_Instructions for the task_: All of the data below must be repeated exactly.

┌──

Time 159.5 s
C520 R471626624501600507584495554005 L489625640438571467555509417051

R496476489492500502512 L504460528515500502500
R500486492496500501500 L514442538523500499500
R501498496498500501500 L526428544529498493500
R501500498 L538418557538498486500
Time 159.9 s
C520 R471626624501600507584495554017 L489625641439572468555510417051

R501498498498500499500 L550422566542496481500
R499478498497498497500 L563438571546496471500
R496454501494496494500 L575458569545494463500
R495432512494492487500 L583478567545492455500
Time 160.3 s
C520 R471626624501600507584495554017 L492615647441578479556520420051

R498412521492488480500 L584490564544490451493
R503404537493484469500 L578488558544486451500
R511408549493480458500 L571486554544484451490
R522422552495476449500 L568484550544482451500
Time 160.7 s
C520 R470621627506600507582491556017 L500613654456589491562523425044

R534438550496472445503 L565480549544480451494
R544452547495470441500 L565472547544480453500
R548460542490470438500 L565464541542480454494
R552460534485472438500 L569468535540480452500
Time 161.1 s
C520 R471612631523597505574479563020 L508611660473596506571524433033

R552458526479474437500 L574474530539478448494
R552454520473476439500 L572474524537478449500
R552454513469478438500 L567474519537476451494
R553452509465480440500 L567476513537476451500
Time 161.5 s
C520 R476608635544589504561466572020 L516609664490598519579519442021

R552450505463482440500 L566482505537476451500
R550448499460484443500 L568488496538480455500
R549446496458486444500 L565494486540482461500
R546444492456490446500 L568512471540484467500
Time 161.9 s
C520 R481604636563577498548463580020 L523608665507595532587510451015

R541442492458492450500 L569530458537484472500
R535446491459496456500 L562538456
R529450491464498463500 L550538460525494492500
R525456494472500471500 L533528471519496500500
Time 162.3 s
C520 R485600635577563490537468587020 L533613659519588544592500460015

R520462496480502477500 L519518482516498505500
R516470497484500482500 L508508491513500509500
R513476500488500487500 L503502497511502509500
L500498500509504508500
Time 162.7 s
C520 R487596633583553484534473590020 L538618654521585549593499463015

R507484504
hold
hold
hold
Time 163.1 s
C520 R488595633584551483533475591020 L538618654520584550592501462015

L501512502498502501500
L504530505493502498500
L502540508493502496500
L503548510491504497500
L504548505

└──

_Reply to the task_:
Time 159.5 s
C520 R471626624501600507584495554005 L489625640438571467555509417051

R496476489492500502512 L504460528515500502500
R500486492496500501500 L514442538523500499500
R501498496498500501500 L526428544529498493500
R501500498 L538418557538498486500
Time 159.9 s
C520 R471626624501600507584495554017 L489625641439572468555510417051

R501498498498500499500 L550422566542496481500
R499478498497498497500 L563438571546496471500
R496454501494496494500 L575458569545494463500
R495432512494492487500 L583478567545492455500
Time 160.3 s
C520 R471626624501600507584495554017 L492615647441578479556520420051

R498412521492488480500 L584490564544490451493
R503404537493484469500 L578488558544486451500
R511408549493480458500 L571486554544484451490
R522422552495476449500 L568484550544482451500
Time 160.7 s
C520 R470621627506600507582491556017 L500613654456589491562523425044

R534438550496472445503 L565480549544480451494
R544452547495470441500 L565472547544480453500
R548460542490470438500 L565464541542480454494
R552460534485472438500 L569468535540480452500
Time 161.1 s
C520 R471612631523597505574479563020 L508611660473596506571524433033

R552458526479474437500 L574474530539478448494
R552454520473476439500 L572474524537478449500
R552454513469478438500 L567474519537476451494
R553452509465480440500 L567476513537476451500
Time 161.5 s
C520 R476608635544589504561466572020 L516609664490598519579519442021

R552450505463482440500 L566482505537476451500
R550448499460484443500 L568488496538480455500
R549446496458486444500 L565494486540482461500
R546444492456490446500 L568512471540484467500
Time 161.9 s
C520 R481604636563577498548463580020 L523608665507595532587510451015

R541442492458492450500 L569530458537484472500
R535446491459496456500 L562538456
R529450491464498463500 L550538460525494492500
R525456494472500471500 L533528471519496500500
Time 162.3 s
C520 R485600635577563490537468587020 L533613659519588544592500460015

R520462496480502477500 L519518482516498505500
R516470497484500482500 L508508491513500509500
R513476500488500487500 L503502497511502509500
L500498500509504508500
Time 162.7 s
C520 R487596633583553484534473590020 L538618654521585549593499463015

R507484504
hold
hold
hold
Time 163.1 s
C520 R488595633584551483533475591020 L538618654520584550592501462015

L501512502498502501500
L504530505493502498500
L502540508493502496500
L503548510491504497500
L504548505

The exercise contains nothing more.